Больше Иван сам в Москву не ездил, зато мальчишки наведывались к Ромке каждый день. Когда же они сказали, что того успешно прооперировали и окончательное выздоровление теперь —дело времени, Тень взял свои новые документы для работы на имя Кузнецова, которые Стас немногим ранее привез ему в запечатанном конверте вместе с краткой запиской от Петра Петровича, где было всего три слова: «На твое усмотрение», собрал детей и, вручив поделенные пополам оставшиеся деньги Юрке и Кольке, сказал:

— Мне нужно будет на несколько дней уехать. Это деньги на всяческие расходы. Тратьте с умом. Дядя Стас будет вас навещать. Если что-нибудь случится... Ну, в общем... Разное в жизни бывает... Прислушивайтесь к нему, он очень хороший человек и плохого не посоветует. Ну, я пошел.

Он взял заранее собранную сумку и собрался уходить, когда его остановил звенящий от волнения Лешкин голос:

— Папа, а ты можешь не ехать?

— Нет, Алексей, не могу. Должен.

В дверях он обернулся, но лучше бы он этого не делал, его дети стояли, плотно сжав губы, но если у старших—Лешки, Юрки и Николая— глаза были сухие, только боль в них стояла невыносимая, то младшие, Славка с Шуркой, молча глотали слезы, которые, как они ни крепились, так и не смогли сдержать. Такими они и стояли у него перед глазами, пока он ехал в электричке в Москву, а потом в аэропорт.

«Как же просто было когда-то уходить,— думал он,— когда я отвечал только за самого себя... А сейчас есть дети, которые любят, ждут и беспредельно мне верят.

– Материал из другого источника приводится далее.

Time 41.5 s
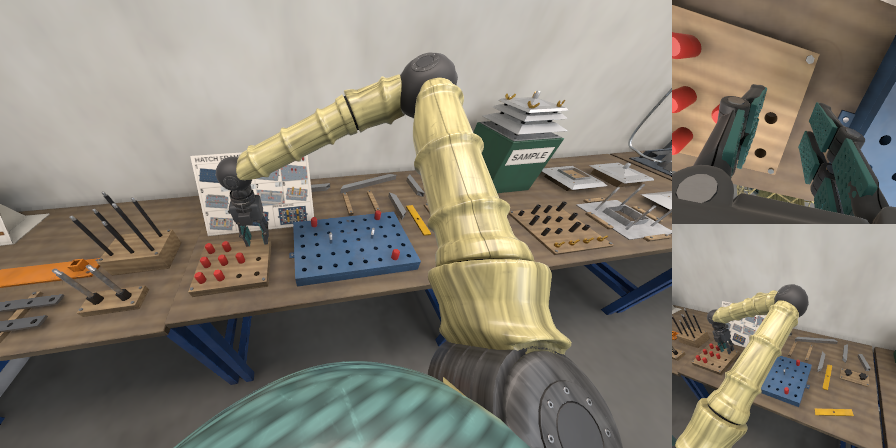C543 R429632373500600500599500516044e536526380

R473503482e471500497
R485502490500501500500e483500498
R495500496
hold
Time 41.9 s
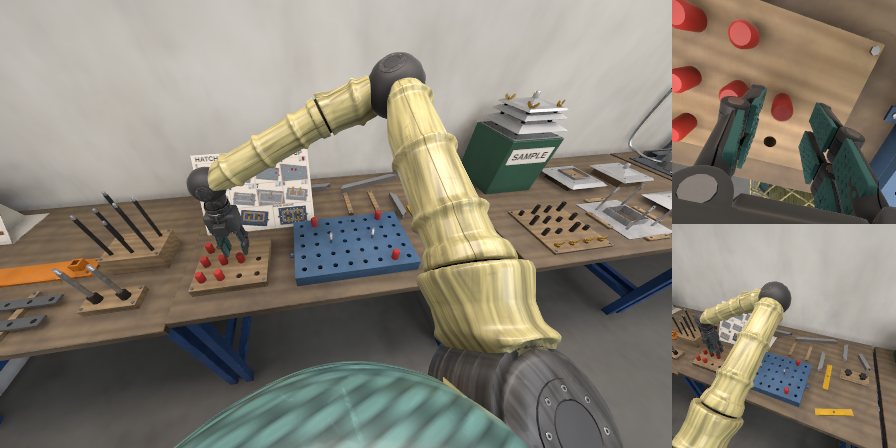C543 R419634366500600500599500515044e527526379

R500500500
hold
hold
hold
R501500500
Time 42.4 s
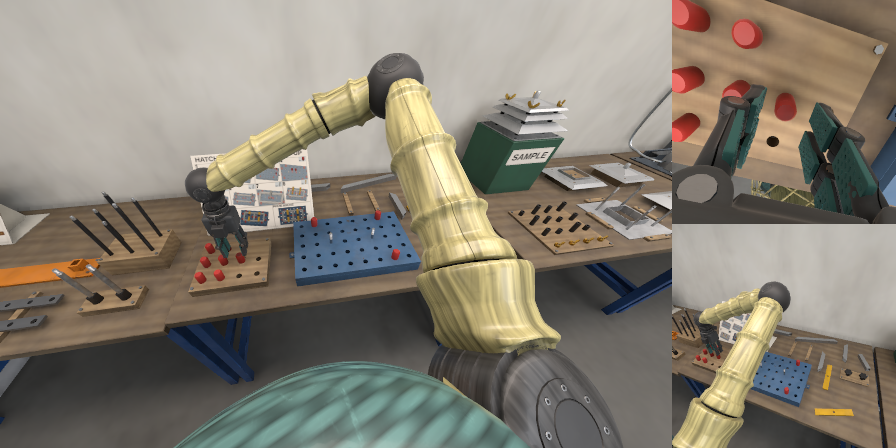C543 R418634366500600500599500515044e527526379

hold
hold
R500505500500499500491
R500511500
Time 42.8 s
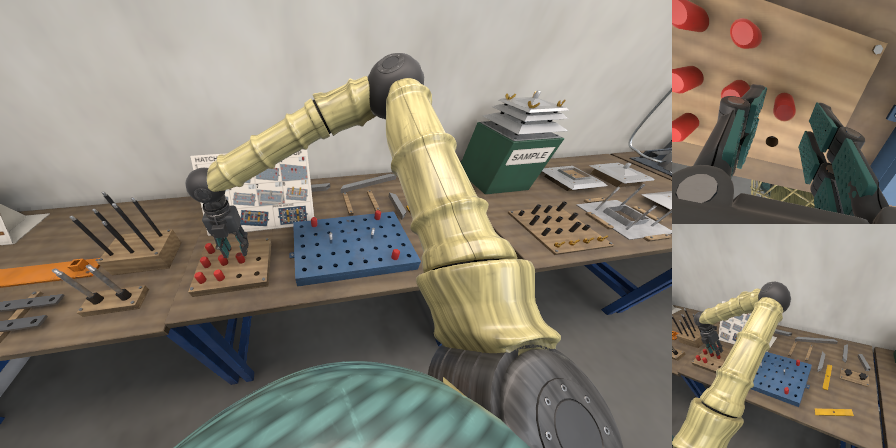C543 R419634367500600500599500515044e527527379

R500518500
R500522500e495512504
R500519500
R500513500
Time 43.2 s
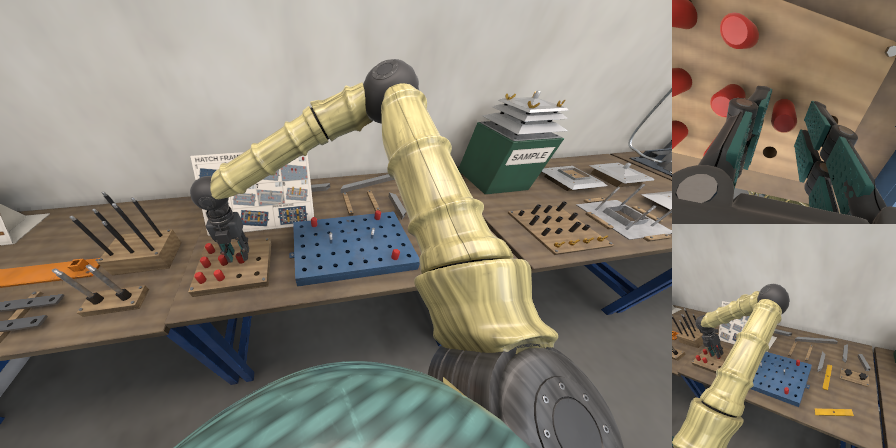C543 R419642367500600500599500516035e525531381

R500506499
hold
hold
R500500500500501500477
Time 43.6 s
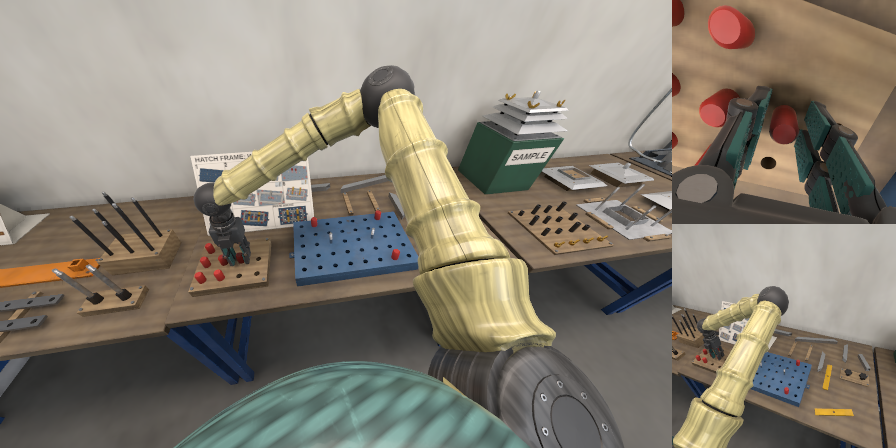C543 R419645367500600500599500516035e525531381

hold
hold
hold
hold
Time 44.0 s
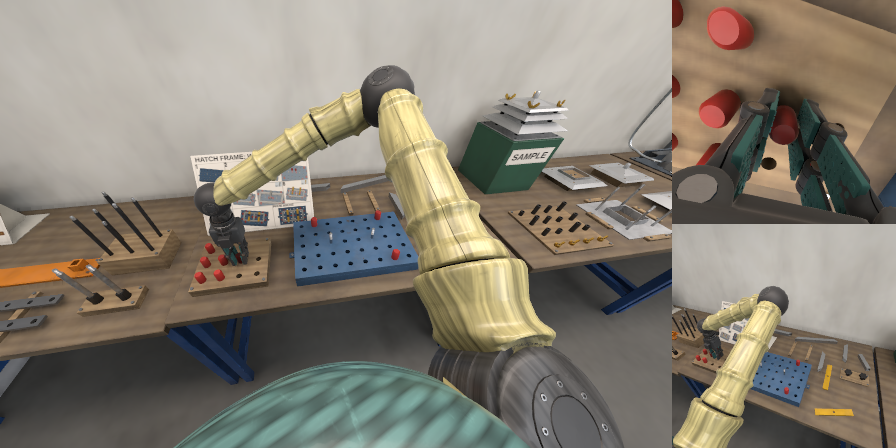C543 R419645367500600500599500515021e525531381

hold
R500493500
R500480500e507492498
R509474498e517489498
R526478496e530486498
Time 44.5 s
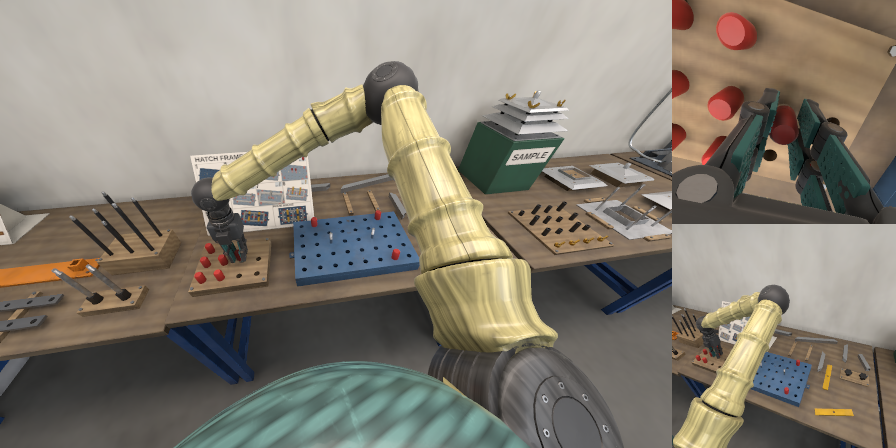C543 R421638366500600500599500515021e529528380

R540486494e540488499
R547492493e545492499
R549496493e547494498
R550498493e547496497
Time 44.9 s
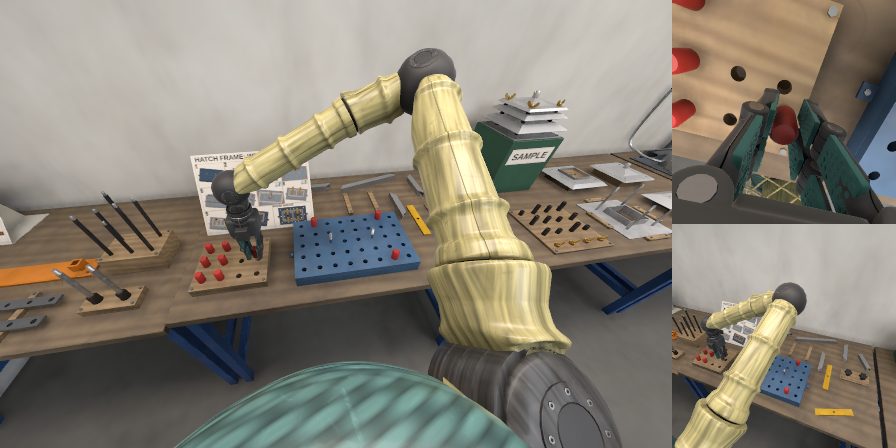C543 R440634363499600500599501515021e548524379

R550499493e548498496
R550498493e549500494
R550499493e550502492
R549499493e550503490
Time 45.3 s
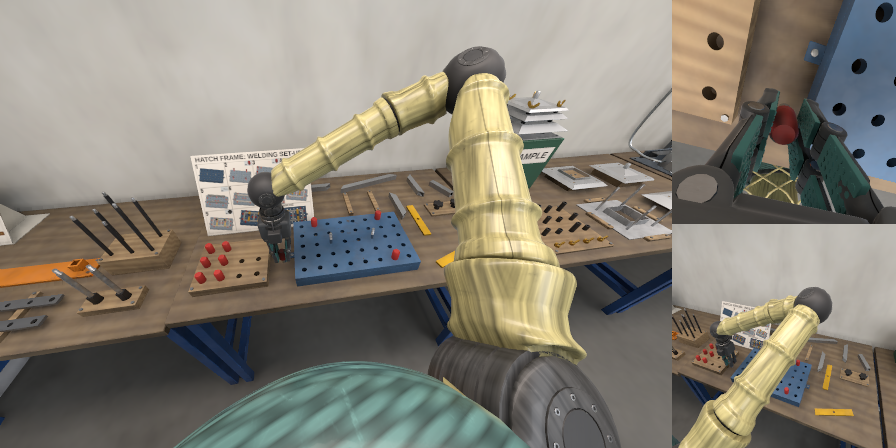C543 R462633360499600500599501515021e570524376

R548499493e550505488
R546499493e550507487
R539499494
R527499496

И ради них я сделаю все! И дай-то бог, чтобы они меня поняли... Правильно поняли!».

Когда через неделю он вернулся домой, первым, кого он увидел, был лежащий в саду в гипсовом корсете на раскладушке обложенный книжками Ромка.

— Ты что, сбежал из больницы? — удивленно спросил Иван.— Там было так плохо?

— Папа! — радостно заорал Ромка.— Папа приехал!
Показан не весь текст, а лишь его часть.